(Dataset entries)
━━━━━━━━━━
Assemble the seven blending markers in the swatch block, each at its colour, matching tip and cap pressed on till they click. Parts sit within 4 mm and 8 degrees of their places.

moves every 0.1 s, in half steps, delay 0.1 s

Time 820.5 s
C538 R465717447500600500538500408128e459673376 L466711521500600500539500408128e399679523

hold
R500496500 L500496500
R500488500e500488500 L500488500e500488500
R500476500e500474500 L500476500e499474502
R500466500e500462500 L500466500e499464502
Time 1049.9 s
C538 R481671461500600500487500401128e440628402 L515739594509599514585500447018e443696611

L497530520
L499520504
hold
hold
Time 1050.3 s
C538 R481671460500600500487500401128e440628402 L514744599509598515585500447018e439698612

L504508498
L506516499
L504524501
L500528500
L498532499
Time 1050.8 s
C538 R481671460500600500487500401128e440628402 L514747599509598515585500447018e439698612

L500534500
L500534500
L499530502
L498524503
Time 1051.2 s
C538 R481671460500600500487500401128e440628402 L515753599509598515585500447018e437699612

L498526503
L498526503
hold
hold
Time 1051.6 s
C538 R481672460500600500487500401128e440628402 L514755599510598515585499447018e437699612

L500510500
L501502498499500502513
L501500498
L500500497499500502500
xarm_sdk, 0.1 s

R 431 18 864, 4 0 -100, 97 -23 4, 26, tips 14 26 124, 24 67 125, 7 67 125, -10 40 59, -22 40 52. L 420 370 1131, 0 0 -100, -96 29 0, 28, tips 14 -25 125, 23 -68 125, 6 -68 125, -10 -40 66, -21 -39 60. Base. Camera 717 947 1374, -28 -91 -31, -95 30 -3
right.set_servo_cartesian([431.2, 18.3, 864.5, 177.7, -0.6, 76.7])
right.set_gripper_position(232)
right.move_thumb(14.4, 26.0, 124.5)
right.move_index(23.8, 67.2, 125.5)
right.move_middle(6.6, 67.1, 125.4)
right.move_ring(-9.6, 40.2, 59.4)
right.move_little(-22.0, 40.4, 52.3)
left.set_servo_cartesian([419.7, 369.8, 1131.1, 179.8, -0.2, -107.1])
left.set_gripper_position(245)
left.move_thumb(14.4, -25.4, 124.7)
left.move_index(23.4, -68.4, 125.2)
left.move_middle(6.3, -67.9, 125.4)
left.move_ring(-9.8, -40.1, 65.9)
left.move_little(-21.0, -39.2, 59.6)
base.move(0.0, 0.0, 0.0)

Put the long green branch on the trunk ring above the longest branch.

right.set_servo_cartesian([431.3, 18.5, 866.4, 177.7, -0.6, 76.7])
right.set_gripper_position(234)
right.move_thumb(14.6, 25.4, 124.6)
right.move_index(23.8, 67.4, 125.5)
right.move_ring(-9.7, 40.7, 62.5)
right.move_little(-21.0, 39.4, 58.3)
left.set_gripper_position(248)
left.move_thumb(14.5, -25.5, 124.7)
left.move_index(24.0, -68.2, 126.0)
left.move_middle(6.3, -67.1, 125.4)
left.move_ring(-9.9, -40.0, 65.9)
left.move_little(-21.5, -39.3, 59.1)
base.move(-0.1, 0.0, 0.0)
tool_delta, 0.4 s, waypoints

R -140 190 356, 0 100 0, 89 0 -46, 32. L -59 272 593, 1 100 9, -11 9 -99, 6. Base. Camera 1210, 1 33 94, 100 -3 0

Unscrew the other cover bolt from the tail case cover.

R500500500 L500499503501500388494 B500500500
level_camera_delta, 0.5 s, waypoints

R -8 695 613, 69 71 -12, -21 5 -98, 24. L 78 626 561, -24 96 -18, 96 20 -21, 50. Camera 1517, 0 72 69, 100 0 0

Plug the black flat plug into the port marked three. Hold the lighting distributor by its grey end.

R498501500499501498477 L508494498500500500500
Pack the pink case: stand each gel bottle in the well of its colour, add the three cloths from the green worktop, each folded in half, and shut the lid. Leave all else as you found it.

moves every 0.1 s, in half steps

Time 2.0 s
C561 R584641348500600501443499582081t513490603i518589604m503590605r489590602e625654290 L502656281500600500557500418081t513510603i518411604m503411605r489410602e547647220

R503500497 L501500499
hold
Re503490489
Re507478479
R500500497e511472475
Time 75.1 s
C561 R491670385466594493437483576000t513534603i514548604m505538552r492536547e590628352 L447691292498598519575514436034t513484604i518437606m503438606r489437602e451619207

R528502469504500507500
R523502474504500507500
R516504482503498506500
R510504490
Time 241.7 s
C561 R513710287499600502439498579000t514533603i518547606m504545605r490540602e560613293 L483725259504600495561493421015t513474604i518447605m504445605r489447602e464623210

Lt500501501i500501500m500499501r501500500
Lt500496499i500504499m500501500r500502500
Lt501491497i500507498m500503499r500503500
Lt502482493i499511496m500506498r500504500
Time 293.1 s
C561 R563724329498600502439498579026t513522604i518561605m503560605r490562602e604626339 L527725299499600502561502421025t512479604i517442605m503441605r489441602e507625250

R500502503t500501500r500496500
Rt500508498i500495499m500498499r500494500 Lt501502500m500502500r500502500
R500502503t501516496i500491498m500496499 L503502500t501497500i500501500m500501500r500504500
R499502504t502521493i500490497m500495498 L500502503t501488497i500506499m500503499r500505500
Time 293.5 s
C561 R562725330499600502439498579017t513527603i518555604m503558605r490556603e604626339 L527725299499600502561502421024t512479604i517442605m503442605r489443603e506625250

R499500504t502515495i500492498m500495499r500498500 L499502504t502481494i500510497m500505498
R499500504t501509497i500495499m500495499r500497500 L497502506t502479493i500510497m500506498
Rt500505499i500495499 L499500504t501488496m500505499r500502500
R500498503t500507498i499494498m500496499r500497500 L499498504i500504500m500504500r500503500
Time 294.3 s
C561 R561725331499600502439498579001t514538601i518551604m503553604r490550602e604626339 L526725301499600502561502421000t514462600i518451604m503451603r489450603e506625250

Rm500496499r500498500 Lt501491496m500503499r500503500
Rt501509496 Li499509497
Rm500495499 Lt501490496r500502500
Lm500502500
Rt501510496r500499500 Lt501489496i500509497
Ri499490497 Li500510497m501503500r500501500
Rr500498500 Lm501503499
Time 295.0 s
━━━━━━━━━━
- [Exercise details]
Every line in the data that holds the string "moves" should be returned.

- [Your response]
moves every 0.1 s, in half steps, delay 0.1 s
moves every 0.1 s, in half steps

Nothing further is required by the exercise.